Acuri, mama-cadela, araticum, cagaita, água-pomba, tarumarana, siputá, manduvi, tucum. Sarrabulho, quebra-torto, pranchão. Não conhecia 90% deles. Tremenda riqueza ignorada pela maioria dos brasileiros, infelizmente.
Ao ver a rapadura de jaracatiá, poucas horas depois da minha chegada a Corumbá, no Mato Grosso do Sul, qual minha surpresa ao descobrir que ela é feita com a “polpa” do arbusto de mesmo nome e que, de novo, nunca havia ouvido falar. E o bolo de farinha de bocaiúva, fruta típica do cerrado e pantanal, que é não só deliciosa, como possui amêndoa rica em proteínas e fibras e palmito adocicado? E as sementes de vitória-régia, que podem ser consumidas, torradas, como amendoim?
Felizmente temos pessoas com a professora/pesquisadora Iria Hiromi Ishii, da Universidade Federal do Mato Grosso do Sul, que desenvolve estudo sobre espécies endêmicas (e quase esquecidas da região), tendo publicado um livro precioso, o Sabores do Cerrado e Pantanal, com fotos, informações técnicas e receitas. Tipo de ação necessária e que, supostamente, deveria ter mais apoio do governo. Se isso não é cultura, não sei mais o que é.
Temos um país imenso, diverso em biomas, em espécies vegetais, em cultura. Infelizmente, ainda somos assombrados pela síndrome do vira-lata, o que nos faz valorizar muito mais o que vem de fora. Fechamos os olhos para nossas riquezas porque é ‘brega’, ‘pobre’, ‘cafona’, olhar para nosso quintal.
Cafona é não dar o devido valor ao que é só seu – e o mundo bateria palmas e se deslumbraria. Cafona é comer laranja importada da Espanha, uva do Chile, romã dos Estados Unidos enquanto centenas de frutas, verduras e legumes brasileiros são relegados ao desaparecimento porque não os conhecemos e, sendo assim, não os consumimos nem plantamos.
Foi minha primeira vez no Pantanal. A primeira vez que sobrevoei aquele gigante verde e azul, que comi isca de jacaré na vizinha Bolívia e carne de sol em todas as refeições (a região é tradicionalmente forte em criação de gado). E saí de lá sem provar a maioria das frutas da região porque – pasmem! – ninguém as vende.
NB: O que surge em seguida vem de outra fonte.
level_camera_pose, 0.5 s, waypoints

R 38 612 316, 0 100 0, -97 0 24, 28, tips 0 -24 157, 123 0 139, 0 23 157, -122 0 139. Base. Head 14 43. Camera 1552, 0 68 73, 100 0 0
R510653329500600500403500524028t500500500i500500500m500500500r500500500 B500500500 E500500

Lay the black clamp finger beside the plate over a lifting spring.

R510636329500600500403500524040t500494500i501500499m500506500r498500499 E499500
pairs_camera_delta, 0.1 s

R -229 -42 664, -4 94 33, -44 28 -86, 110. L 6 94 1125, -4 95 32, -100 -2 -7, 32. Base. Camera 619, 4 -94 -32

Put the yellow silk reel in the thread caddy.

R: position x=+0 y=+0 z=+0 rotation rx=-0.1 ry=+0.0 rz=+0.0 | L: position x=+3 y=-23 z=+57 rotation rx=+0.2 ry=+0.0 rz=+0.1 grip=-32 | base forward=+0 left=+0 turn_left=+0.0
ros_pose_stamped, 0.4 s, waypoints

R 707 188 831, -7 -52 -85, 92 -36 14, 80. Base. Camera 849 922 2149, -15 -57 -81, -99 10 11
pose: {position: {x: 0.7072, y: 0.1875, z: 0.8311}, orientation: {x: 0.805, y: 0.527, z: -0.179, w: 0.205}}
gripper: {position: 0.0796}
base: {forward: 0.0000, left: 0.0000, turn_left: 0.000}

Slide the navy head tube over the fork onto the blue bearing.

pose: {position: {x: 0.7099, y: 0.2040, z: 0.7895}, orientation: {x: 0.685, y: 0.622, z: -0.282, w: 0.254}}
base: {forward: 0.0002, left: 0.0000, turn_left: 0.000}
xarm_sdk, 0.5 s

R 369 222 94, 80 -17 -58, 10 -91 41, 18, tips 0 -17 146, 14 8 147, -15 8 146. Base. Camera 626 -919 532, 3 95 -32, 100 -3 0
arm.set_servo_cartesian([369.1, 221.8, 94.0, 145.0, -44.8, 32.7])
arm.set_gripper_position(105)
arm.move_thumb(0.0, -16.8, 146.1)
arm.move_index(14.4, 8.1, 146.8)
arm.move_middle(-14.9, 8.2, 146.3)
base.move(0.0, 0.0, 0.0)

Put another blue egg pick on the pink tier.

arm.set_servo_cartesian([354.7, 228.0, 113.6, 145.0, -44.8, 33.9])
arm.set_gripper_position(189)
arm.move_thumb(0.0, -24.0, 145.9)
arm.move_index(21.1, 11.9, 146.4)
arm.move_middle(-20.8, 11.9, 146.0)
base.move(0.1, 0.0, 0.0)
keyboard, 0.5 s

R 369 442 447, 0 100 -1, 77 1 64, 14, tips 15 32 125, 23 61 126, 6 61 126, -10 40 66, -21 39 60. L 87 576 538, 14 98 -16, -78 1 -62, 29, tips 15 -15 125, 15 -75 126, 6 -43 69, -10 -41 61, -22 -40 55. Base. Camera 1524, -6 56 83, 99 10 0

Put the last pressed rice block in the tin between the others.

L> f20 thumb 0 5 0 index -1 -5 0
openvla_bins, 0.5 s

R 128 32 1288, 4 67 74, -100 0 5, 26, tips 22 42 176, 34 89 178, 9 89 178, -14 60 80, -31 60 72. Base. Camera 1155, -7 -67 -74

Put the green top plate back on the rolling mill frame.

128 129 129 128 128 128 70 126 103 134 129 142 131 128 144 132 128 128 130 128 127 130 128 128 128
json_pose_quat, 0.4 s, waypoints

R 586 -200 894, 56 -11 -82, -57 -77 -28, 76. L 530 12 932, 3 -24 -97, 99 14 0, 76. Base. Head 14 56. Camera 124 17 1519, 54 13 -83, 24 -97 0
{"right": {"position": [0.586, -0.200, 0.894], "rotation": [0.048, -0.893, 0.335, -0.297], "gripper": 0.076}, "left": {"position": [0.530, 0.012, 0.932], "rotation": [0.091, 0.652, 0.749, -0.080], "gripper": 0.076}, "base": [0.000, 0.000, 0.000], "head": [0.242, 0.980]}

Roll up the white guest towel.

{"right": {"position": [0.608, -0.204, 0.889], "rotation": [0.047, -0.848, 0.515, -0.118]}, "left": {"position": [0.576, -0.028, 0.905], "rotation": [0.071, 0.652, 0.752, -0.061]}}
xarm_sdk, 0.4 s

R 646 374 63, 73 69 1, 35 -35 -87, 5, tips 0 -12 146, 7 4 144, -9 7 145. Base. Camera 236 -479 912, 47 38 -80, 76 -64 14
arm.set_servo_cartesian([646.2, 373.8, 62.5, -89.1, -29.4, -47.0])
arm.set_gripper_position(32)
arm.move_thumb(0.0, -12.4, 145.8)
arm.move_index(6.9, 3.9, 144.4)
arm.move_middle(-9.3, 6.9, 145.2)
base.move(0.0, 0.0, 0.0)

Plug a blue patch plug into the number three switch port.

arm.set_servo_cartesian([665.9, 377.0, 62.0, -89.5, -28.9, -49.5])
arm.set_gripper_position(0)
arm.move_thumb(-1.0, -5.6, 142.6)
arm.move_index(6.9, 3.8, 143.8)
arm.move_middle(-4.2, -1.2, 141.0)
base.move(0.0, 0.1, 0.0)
Quase não há receitas típicas em restaurantes da cidade, mas é fácil encontrar comida italiana, estrogonofe… Não encontrei um bar/restaurante que servisse caipirinha de frutas da região.
A razão de existir do Fegasa – Festival Gastronômico Sabores das Américas – é justamente conscientizar a população e os turistas sobre o tesouro que tem em mãos, levando capacitação para os profissionais de cozinha através de aulas e palestras com chefs do Brasil e da América Latina, promover a interação entre os países vizinhos, cuja cultura e ingredientes se misturam, e incentivar a comida de rua regional.
Em sua terceira edição, o Fegasa – que acontece dentro do Festival América do Sul – ainda é pequeno, porém realizado por pessoas apaixonadas. Pessoas que me mostraram, com orgulho, a simplicidade e beleza de especialidades como o Sarrabulho – feito com fígado, rim e coração de boi, além de azeitonas e vinho tinto, nasceu da necessidade de usar todas as partes do animal -, o Macarrão de comitiva – espaguete frito com carne de sol, alho, cebola e carne seca – e o mate queimado com brasa e açúcar.
Precisamos, antes que seja tarde, conhecer nosso país. Valorizar o que temos de bom. Apesar de nosso turismo ser incipiente, os valores de passagem e estadia absurdos, a infraestrutura quase desanimadora: se não fizermos isso, perderemos um pedaço imenso de história e cultura soterradas em toneladas de hambúrgueres, macarrão com molho de tomate, pão de forma e suco de caixinha.
Se não fizermos isso, perderemos a nós mesmos.